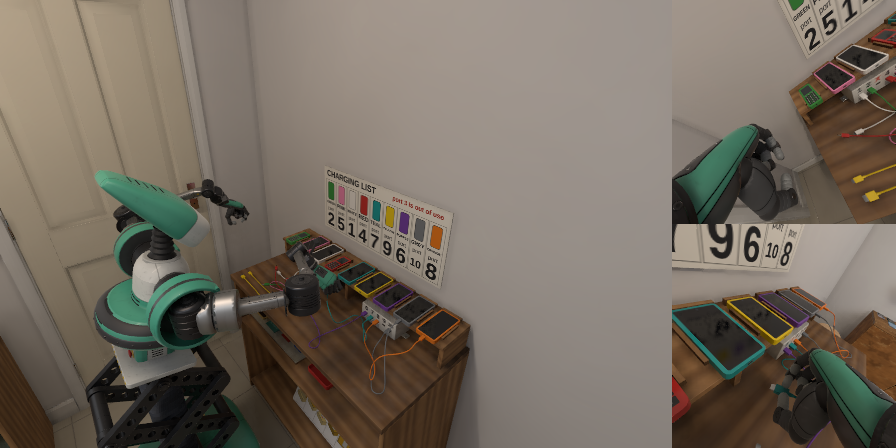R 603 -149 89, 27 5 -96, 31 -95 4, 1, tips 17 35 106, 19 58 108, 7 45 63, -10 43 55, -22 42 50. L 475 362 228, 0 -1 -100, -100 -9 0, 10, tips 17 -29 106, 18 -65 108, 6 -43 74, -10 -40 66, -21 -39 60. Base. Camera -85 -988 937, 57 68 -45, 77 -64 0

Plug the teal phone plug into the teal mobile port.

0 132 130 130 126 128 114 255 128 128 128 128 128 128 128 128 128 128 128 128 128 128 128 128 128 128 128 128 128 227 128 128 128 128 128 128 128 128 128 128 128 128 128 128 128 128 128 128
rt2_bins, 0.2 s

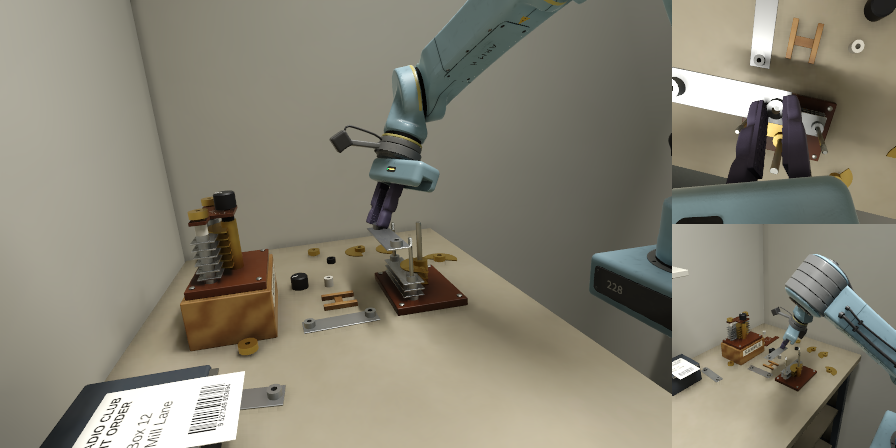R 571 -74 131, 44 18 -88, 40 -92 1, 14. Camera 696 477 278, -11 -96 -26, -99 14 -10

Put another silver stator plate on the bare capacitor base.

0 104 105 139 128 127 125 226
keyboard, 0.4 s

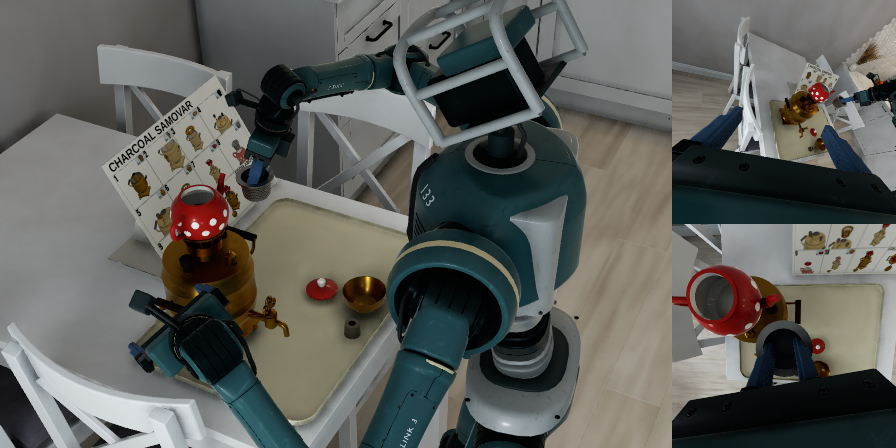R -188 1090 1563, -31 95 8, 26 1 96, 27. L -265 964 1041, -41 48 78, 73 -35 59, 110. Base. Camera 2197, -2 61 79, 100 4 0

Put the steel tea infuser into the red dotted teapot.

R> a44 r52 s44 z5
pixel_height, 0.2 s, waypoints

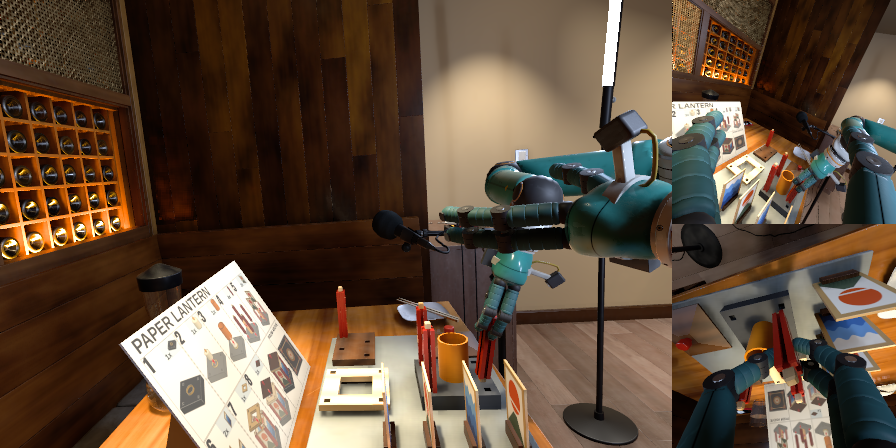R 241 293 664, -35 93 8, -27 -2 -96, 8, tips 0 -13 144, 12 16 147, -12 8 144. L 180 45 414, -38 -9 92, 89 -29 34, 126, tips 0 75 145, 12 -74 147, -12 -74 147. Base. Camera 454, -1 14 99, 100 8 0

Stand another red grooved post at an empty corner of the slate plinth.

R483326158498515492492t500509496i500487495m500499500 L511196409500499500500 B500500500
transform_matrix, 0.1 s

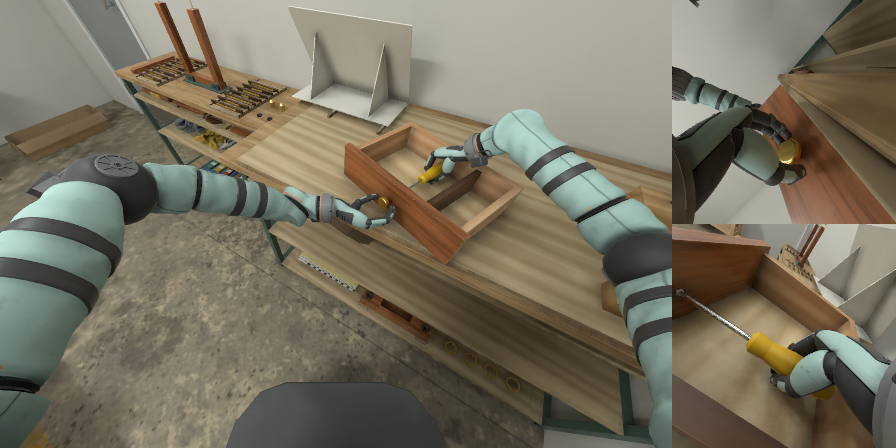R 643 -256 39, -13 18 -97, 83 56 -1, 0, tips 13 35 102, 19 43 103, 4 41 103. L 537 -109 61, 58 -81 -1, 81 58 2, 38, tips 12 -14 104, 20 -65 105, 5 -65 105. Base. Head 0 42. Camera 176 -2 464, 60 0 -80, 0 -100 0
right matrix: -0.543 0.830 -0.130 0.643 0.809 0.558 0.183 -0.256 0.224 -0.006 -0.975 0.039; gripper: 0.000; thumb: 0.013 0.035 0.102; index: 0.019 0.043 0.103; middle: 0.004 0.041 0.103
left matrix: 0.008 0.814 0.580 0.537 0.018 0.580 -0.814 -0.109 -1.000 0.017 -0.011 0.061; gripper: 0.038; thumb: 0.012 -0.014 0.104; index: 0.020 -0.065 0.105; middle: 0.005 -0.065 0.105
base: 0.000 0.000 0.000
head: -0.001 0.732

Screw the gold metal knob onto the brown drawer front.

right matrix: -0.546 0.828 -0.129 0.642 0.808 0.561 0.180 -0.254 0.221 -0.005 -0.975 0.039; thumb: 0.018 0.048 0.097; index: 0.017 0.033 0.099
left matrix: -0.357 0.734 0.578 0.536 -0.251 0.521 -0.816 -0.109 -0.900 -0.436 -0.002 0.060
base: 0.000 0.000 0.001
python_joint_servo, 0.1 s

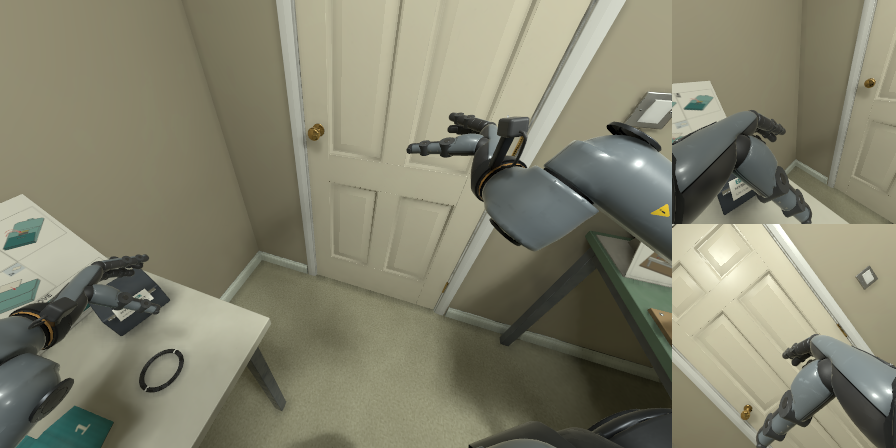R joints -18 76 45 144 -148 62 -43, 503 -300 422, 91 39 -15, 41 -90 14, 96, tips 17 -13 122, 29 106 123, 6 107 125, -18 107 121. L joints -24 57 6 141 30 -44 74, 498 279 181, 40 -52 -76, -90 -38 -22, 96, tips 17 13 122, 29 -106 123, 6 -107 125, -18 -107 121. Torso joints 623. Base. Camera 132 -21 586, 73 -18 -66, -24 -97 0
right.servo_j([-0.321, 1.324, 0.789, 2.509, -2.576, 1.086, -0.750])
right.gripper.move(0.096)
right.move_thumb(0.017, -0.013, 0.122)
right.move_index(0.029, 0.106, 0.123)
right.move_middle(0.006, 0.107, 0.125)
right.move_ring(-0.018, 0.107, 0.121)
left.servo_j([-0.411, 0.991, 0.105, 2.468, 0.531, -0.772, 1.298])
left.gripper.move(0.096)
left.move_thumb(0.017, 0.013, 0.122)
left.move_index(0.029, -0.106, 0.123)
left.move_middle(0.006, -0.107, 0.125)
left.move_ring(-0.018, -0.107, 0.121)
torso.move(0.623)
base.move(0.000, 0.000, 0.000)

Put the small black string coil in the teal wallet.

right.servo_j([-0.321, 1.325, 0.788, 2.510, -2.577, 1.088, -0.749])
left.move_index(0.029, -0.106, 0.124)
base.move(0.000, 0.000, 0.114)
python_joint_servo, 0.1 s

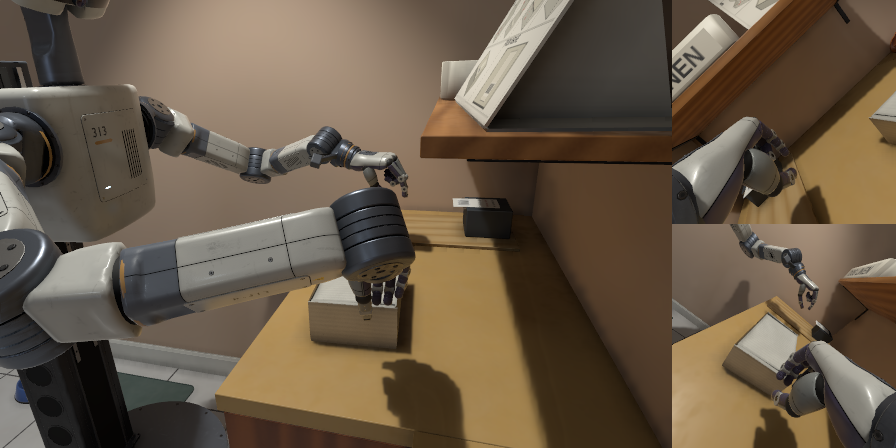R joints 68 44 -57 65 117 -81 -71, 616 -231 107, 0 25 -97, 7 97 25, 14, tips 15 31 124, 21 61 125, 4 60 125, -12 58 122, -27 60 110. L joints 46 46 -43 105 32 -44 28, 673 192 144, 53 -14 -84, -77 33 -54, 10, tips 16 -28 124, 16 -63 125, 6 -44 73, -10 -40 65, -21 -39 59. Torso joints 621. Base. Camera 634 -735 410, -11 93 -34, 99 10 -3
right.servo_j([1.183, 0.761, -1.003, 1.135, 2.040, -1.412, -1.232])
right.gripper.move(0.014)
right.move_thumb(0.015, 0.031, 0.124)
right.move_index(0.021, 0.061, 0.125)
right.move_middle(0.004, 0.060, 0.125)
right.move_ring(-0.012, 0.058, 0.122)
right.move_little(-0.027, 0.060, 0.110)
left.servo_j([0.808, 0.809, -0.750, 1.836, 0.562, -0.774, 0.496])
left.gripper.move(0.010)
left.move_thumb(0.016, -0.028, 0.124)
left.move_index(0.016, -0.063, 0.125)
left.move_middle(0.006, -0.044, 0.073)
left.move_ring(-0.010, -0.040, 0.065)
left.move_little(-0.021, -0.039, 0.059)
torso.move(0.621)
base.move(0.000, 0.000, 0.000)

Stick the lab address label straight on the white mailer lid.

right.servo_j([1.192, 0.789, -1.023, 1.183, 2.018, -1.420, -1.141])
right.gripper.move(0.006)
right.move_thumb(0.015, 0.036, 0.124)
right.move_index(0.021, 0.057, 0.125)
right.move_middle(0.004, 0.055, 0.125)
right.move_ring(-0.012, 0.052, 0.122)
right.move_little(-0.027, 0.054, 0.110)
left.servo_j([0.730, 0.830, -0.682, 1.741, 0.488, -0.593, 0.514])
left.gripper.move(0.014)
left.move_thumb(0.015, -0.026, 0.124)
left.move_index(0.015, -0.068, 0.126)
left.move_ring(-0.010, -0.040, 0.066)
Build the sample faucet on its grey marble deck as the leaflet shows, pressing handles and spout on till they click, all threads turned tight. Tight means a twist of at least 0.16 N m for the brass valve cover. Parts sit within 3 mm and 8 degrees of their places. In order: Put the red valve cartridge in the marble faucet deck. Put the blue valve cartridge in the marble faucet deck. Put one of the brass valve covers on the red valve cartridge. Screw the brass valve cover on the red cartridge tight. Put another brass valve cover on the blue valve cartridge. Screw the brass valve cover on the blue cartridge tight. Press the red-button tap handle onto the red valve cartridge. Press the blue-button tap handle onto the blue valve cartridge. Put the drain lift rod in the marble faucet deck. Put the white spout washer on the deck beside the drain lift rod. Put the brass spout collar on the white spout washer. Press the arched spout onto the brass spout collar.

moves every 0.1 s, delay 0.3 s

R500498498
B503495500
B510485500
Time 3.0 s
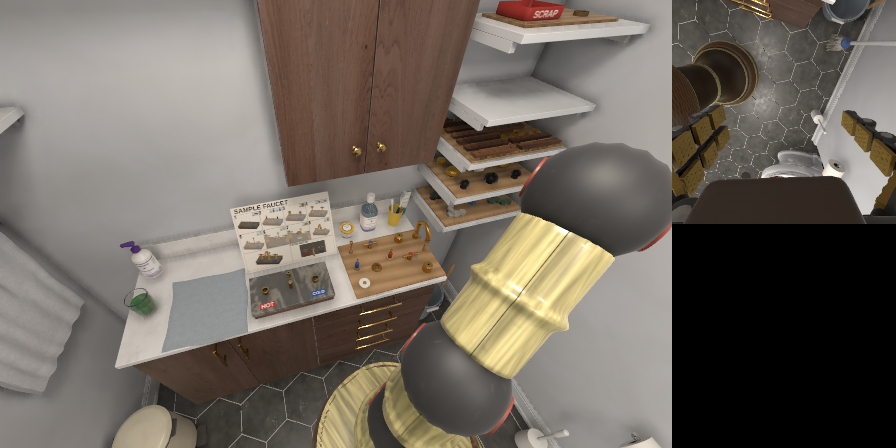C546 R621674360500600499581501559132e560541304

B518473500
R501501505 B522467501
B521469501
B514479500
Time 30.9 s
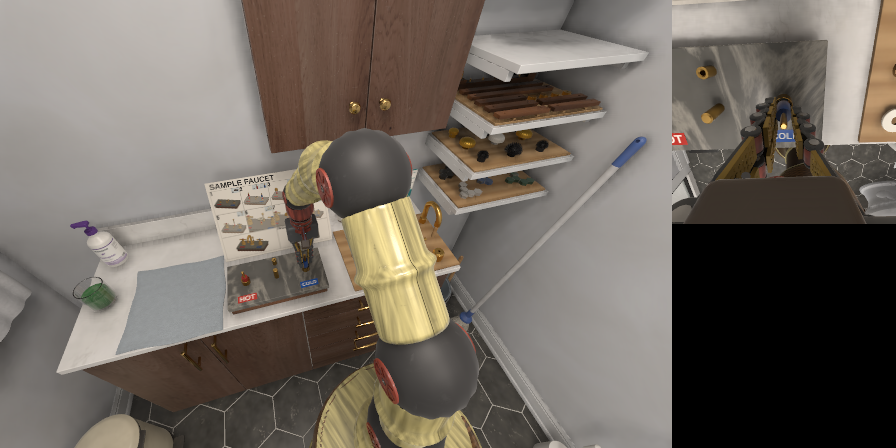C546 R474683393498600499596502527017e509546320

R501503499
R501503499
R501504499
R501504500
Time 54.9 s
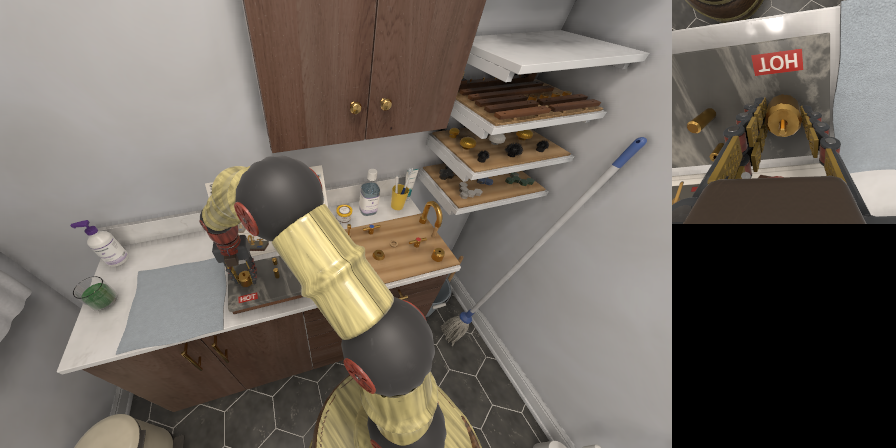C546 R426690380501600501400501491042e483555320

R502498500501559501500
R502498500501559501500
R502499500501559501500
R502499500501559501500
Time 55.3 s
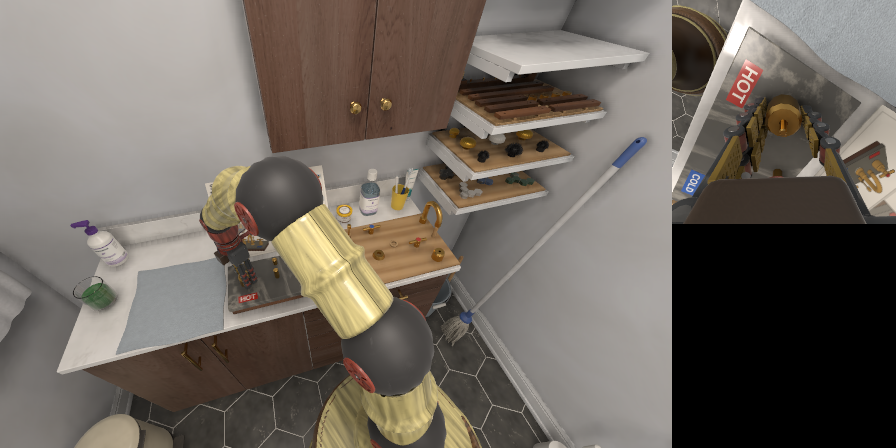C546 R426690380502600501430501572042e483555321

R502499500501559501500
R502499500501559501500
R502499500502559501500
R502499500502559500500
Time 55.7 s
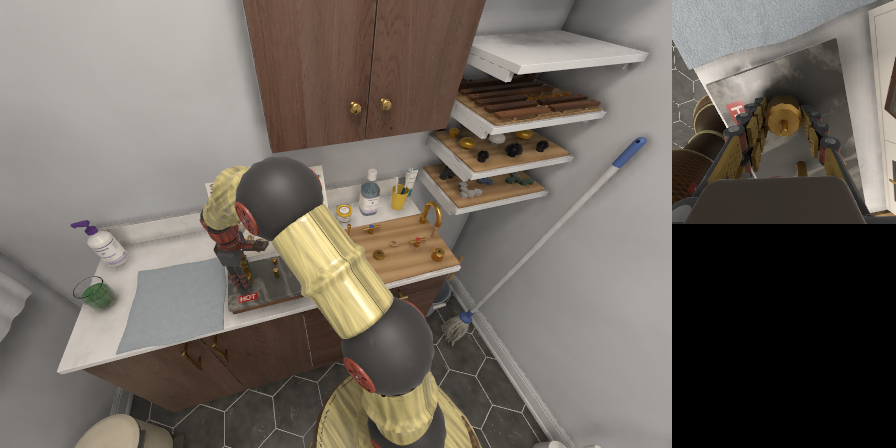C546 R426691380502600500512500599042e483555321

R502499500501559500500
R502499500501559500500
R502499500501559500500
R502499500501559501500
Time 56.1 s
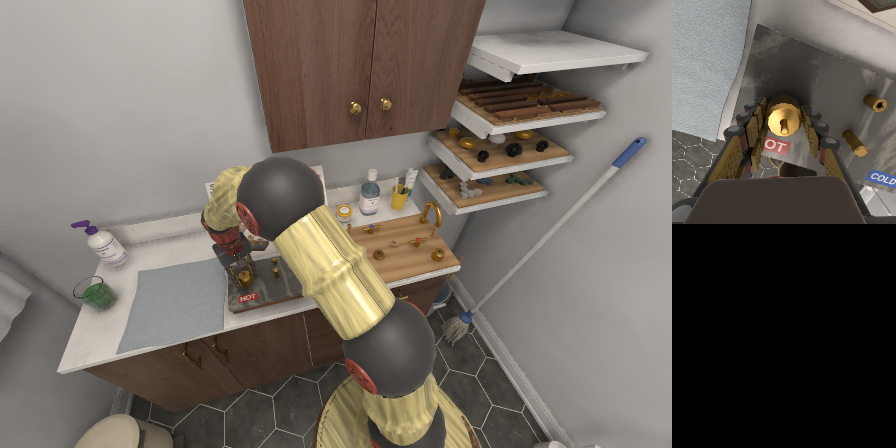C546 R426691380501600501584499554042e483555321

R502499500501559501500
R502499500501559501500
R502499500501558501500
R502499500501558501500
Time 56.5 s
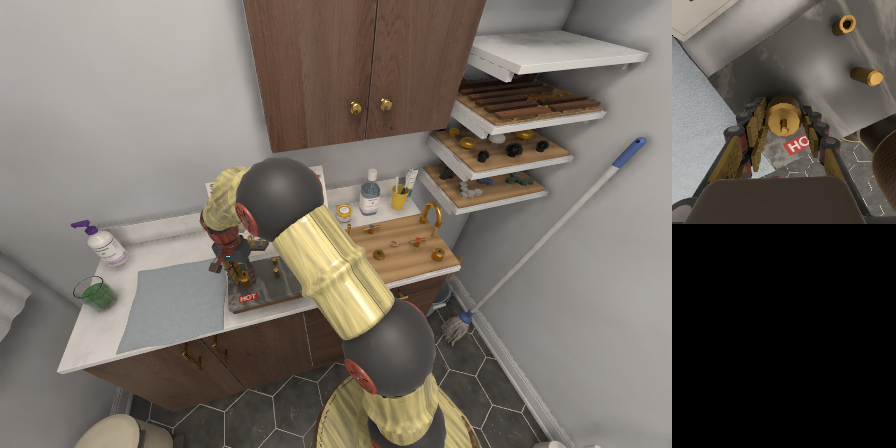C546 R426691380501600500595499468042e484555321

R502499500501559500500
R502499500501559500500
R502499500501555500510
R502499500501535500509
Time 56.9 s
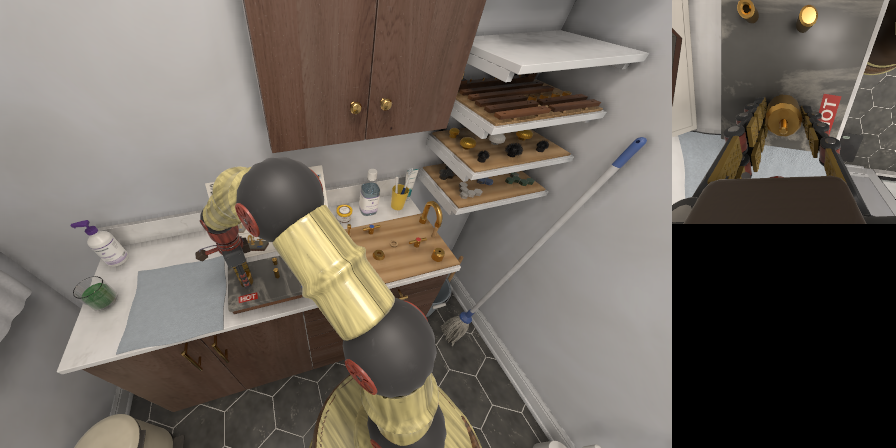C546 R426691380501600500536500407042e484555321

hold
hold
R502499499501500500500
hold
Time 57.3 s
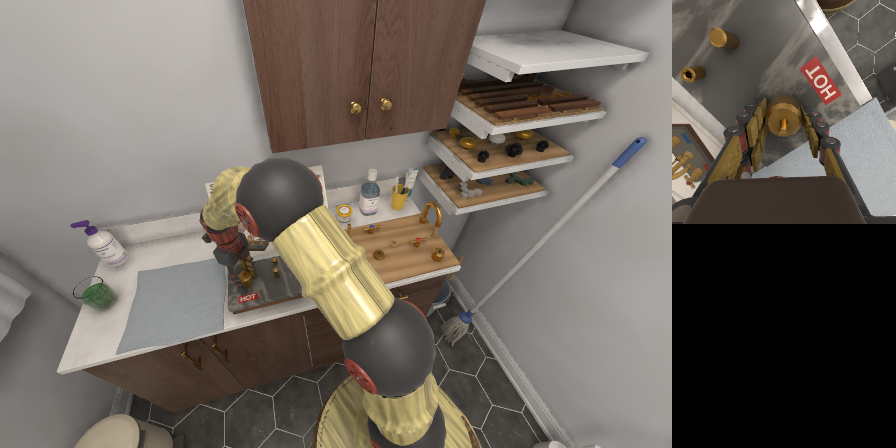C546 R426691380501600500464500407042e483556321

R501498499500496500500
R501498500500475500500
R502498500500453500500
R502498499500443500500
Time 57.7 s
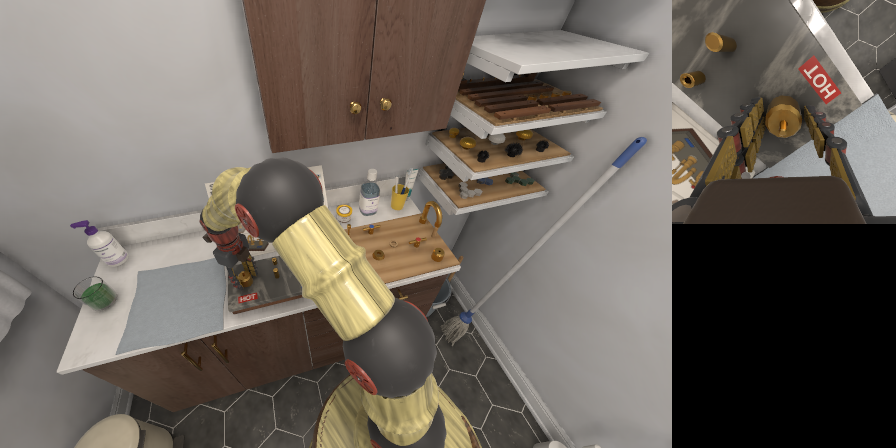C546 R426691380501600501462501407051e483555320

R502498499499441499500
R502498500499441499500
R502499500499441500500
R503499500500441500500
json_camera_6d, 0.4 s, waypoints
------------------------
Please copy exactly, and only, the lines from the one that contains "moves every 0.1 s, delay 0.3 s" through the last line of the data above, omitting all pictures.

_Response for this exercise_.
moves every 0.1 s, delay 0.3 s

R500498498
B503495500
B510485500
Time 3.0 s
C546 R621674360500600499581501559132e560541304

B518473500
R501501505 B522467501
B521469501
B514479500
Time 30.9 s
C546 R474683393498600499596502527017e509546320

R501503499
R501503499
R501504499
R501504500
Time 54.9 s
C546 R426690380501600501400501491042e483555320

R502498500501559501500
R502498500501559501500
R502499500501559501500
R502499500501559501500
Time 55.3 s
C546 R426690380502600501430501572042e483555321

R502499500501559501500
R502499500501559501500
R502499500502559501500
R502499500502559500500
Time 55.7 s
C546 R426691380502600500512500599042e483555321

R502499500501559500500
R502499500501559500500
R502499500501559500500
R502499500501559501500
Time 56.1 s
C546 R426691380501600501584499554042e483555321

R502499500501559501500
R502499500501559501500
R502499500501558501500
R502499500501558501500
Time 56.5 s
C546 R426691380501600500595499468042e484555321

R502499500501559500500
R502499500501559500500
R502499500501555500510
R502499500501535500509
Time 56.9 s
C546 R426691380501600500536500407042e484555321

hold
hold
R502499499501500500500
hold
Time 57.3 s
C546 R426691380501600500464500407042e483556321

R501498499500496500500
R501498500500475500500
R502498500500453500500
R502498499500443500500
Time 57.7 s
C546 R426691380501600501462501407051e483555320

R502498499499441499500
R502498500499441499500
R502499500499441500500
R503499500500441500500
json_camera_6d, 0.4 s, waypoints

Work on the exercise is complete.